医学 肝细胞癌 列线图 白蛋白 内科学 胃肠病学 放射科
作者
Zhenying Wu,Han Li,Jiali Chen,Ke Su,Meng–Tzu Weng,Yunwei Han
出处
期刊:World Journal of Gastrointestinal Oncology [Baishideng Publishing Group Co (World Journal of Gastrointestinal Oncology)]
卷期号:16 (12): 4650-4662
标识
DOI:10.4251/wjgo.v16.i12.4650
摘要

The development of tumor is closely linked to inflammation. Therefore, targeting molecules involved in inflammation may be effective in predicting cancer prognosis. Transarterial chemoembolization (TACE) holds significant therapeutic significance in addressing hepatocellular carcinoma (HCC). At present, no studies have evaluated the predictive value of γ-glutamyl transferase to albumin ratio (GAR) on the prognosis of HCC undergoing TACE. To explore the potential prognostic significance of the GAR in individuals undergoing TACE for HCC. A total of 1231 patients from seven hospitals in China were randomized into a training cohort (n = 862) and a validation cohort (n = 369).

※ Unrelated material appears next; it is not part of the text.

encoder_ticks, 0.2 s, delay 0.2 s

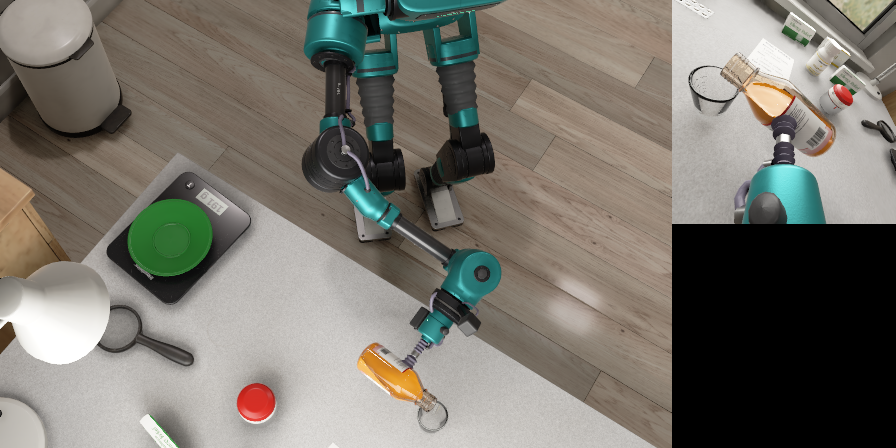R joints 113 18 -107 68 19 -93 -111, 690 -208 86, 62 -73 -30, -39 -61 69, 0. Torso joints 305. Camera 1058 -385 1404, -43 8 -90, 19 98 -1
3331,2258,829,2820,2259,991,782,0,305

To establish independent prognostic factors for overall survival (OS), we utilized multivariate and univariate Cox regression models. The best cut-off value of the GAR was determined with the X-tile software, with OS as the basis. Validations were performed using dual therapy cohort and triple therapy cohort. X-tile software revealed a GAR threshold of 4.75 as optimal. Both pre- and post-propensity score matching analyses demonstrated that the median OS in the low-GAR group (< 4.75) was notably longer compared to the high-GAR group (≥ 4.75), showing results of 26.9 vs 9.8 months (P < 0.001) initially, and 18.1 vs 11.3 months (P < 0.001) after match. Furthermore, multivariate analysis identified GAR ≥ 4.75 as an independent prognostic factor (P < 0.001). The receiver operating characteristic curves for the nomogram showed area under receiver operating characteristic curves of 0.741, 0.747, and 0.708 for predicting 1-, 2-, and 3-year survival, respectively. Consistent findings were reiterated in the two cohorts involving TACE in combination with targeted therapy and TACE in combination with targeted therapy and immunotherapy. Calibration curve and decision curve analyses substantiated the model's relatively robust predictive capabilities. Our study validates the effective prognostic capacity of the GAR-based nomogram for HCC patients undergoing TACE or TACE in combination with systemic therapy.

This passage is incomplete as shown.